N(0,1) Terms in Hierarchical Model Fail to Converge (Rhat > 1.1)

Hey all,

I’m trying to fit a hierarchical model to some price data in Stan. The model is basically a random effects model with partially pooled dummies for every product type (UPC) and county (stfips) in a particular area of the United States. The dependent variable is log of unit price for a product. There are on the order of ~140,000 observations of individual transactions aggregated over some time period.

Unfortunately I can’t attach the data or be much more specific due to confidentiality concerns. But the Stan program I’m attempting to run is attached here: p_model_8.stan (2.4 KB)

This model had successfully fit before on a subset of the data that I am attempting to use now. However, once I expanded the data to include more and slightly different types of products, I began to have issues.

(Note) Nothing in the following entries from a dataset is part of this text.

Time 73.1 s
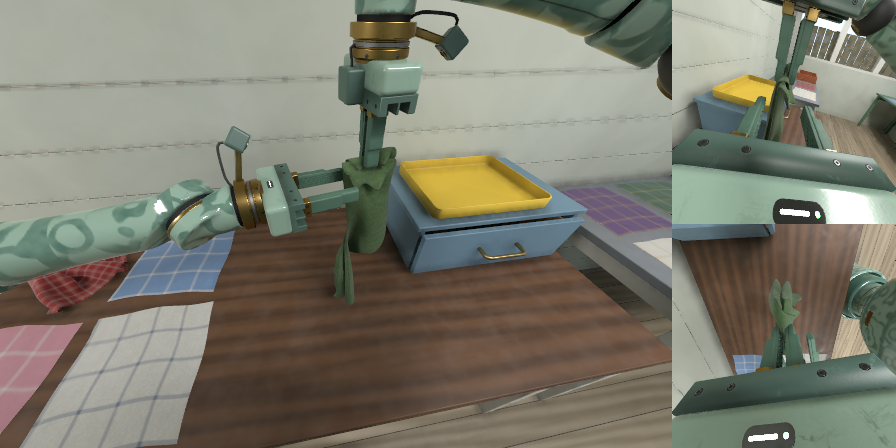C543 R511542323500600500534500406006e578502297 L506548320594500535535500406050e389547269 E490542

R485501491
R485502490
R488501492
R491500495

Specifically, I encounter two problems that I can’t seem to explain:

  1. The model takes 1-2 days to fit.
  2. More significantly, the fit always has several of the Upc_Epsilon terms failing to converge between chains, with Rhat values >1.1. The Upc_Sigma term also consistently has high Rhat values. These are generally on the order of between 1.2 and 1.7.

The second problem in particular flummoxes me, since the Upc_Epsilon terms should just be normally distributed noise that doesn’t depend on the data. The first problem makes it hard to run multiple models and debug problems.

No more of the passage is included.